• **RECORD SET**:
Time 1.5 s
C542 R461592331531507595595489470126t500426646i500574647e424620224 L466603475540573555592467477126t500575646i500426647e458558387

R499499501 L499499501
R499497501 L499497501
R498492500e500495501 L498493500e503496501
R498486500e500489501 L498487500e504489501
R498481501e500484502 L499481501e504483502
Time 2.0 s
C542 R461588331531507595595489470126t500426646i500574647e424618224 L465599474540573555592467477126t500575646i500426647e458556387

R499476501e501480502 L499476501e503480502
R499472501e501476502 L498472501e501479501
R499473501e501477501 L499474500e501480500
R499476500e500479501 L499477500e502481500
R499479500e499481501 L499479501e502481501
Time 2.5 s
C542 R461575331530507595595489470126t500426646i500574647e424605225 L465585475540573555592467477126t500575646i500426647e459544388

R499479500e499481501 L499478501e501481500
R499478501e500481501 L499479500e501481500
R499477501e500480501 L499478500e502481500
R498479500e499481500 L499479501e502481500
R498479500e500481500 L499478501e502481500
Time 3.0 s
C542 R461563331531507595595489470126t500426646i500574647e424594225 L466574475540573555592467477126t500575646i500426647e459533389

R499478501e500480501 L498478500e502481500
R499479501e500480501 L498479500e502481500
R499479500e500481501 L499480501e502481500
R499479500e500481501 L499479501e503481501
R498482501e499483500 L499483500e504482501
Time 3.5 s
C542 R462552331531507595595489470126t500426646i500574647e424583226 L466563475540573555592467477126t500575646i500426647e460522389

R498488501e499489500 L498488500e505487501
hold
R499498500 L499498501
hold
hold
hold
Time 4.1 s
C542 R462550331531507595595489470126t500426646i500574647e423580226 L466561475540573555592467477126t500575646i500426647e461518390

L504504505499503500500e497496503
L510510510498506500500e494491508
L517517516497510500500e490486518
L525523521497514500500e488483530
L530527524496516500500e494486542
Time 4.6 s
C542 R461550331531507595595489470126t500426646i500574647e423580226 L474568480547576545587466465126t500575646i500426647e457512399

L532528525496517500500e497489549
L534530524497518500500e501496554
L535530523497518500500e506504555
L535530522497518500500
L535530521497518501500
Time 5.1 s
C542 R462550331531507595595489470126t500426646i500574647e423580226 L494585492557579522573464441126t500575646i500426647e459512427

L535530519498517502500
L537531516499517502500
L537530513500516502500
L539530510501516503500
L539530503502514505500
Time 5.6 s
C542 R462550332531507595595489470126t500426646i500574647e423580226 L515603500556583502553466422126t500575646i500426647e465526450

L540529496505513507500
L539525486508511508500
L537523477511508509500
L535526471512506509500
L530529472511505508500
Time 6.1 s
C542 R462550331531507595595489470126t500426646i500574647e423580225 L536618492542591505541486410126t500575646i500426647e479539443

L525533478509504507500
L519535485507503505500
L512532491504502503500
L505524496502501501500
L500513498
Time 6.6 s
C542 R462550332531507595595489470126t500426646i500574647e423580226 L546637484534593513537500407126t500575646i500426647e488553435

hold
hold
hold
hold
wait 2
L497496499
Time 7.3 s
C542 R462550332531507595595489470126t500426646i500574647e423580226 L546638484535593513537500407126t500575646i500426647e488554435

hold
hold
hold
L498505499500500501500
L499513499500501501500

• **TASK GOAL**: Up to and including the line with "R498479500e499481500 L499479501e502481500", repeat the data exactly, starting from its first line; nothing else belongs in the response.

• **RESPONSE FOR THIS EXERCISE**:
Time 1.5 s
C542 R461592331531507595595489470126t500426646i500574647e424620224 L466603475540573555592467477126t500575646i500426647e458558387

R499499501 L499499501
R499497501 L499497501
R498492500e500495501 L498493500e503496501
R498486500e500489501 L498487500e504489501
R498481501e500484502 L499481501e504483502
Time 2.0 s
C542 R461588331531507595595489470126t500426646i500574647e424618224 L465599474540573555592467477126t500575646i500426647e458556387

R499476501e501480502 L499476501e503480502
R499472501e501476502 L498472501e501479501
R499473501e501477501 L499474500e501480500
R499476500e500479501 L499477500e502481500
R499479500e499481501 L499479501e502481501
Time 2.5 s
C542 R461575331530507595595489470126t500426646i500574647e424605225 L465585475540573555592467477126t500575646i500426647e459544388

R499479500e499481501 L499478501e501481500
R499478501e500481501 L499479500e501481500
R499477501e500480501 L499478500e502481500
R498479500e499481500 L499479501e502481500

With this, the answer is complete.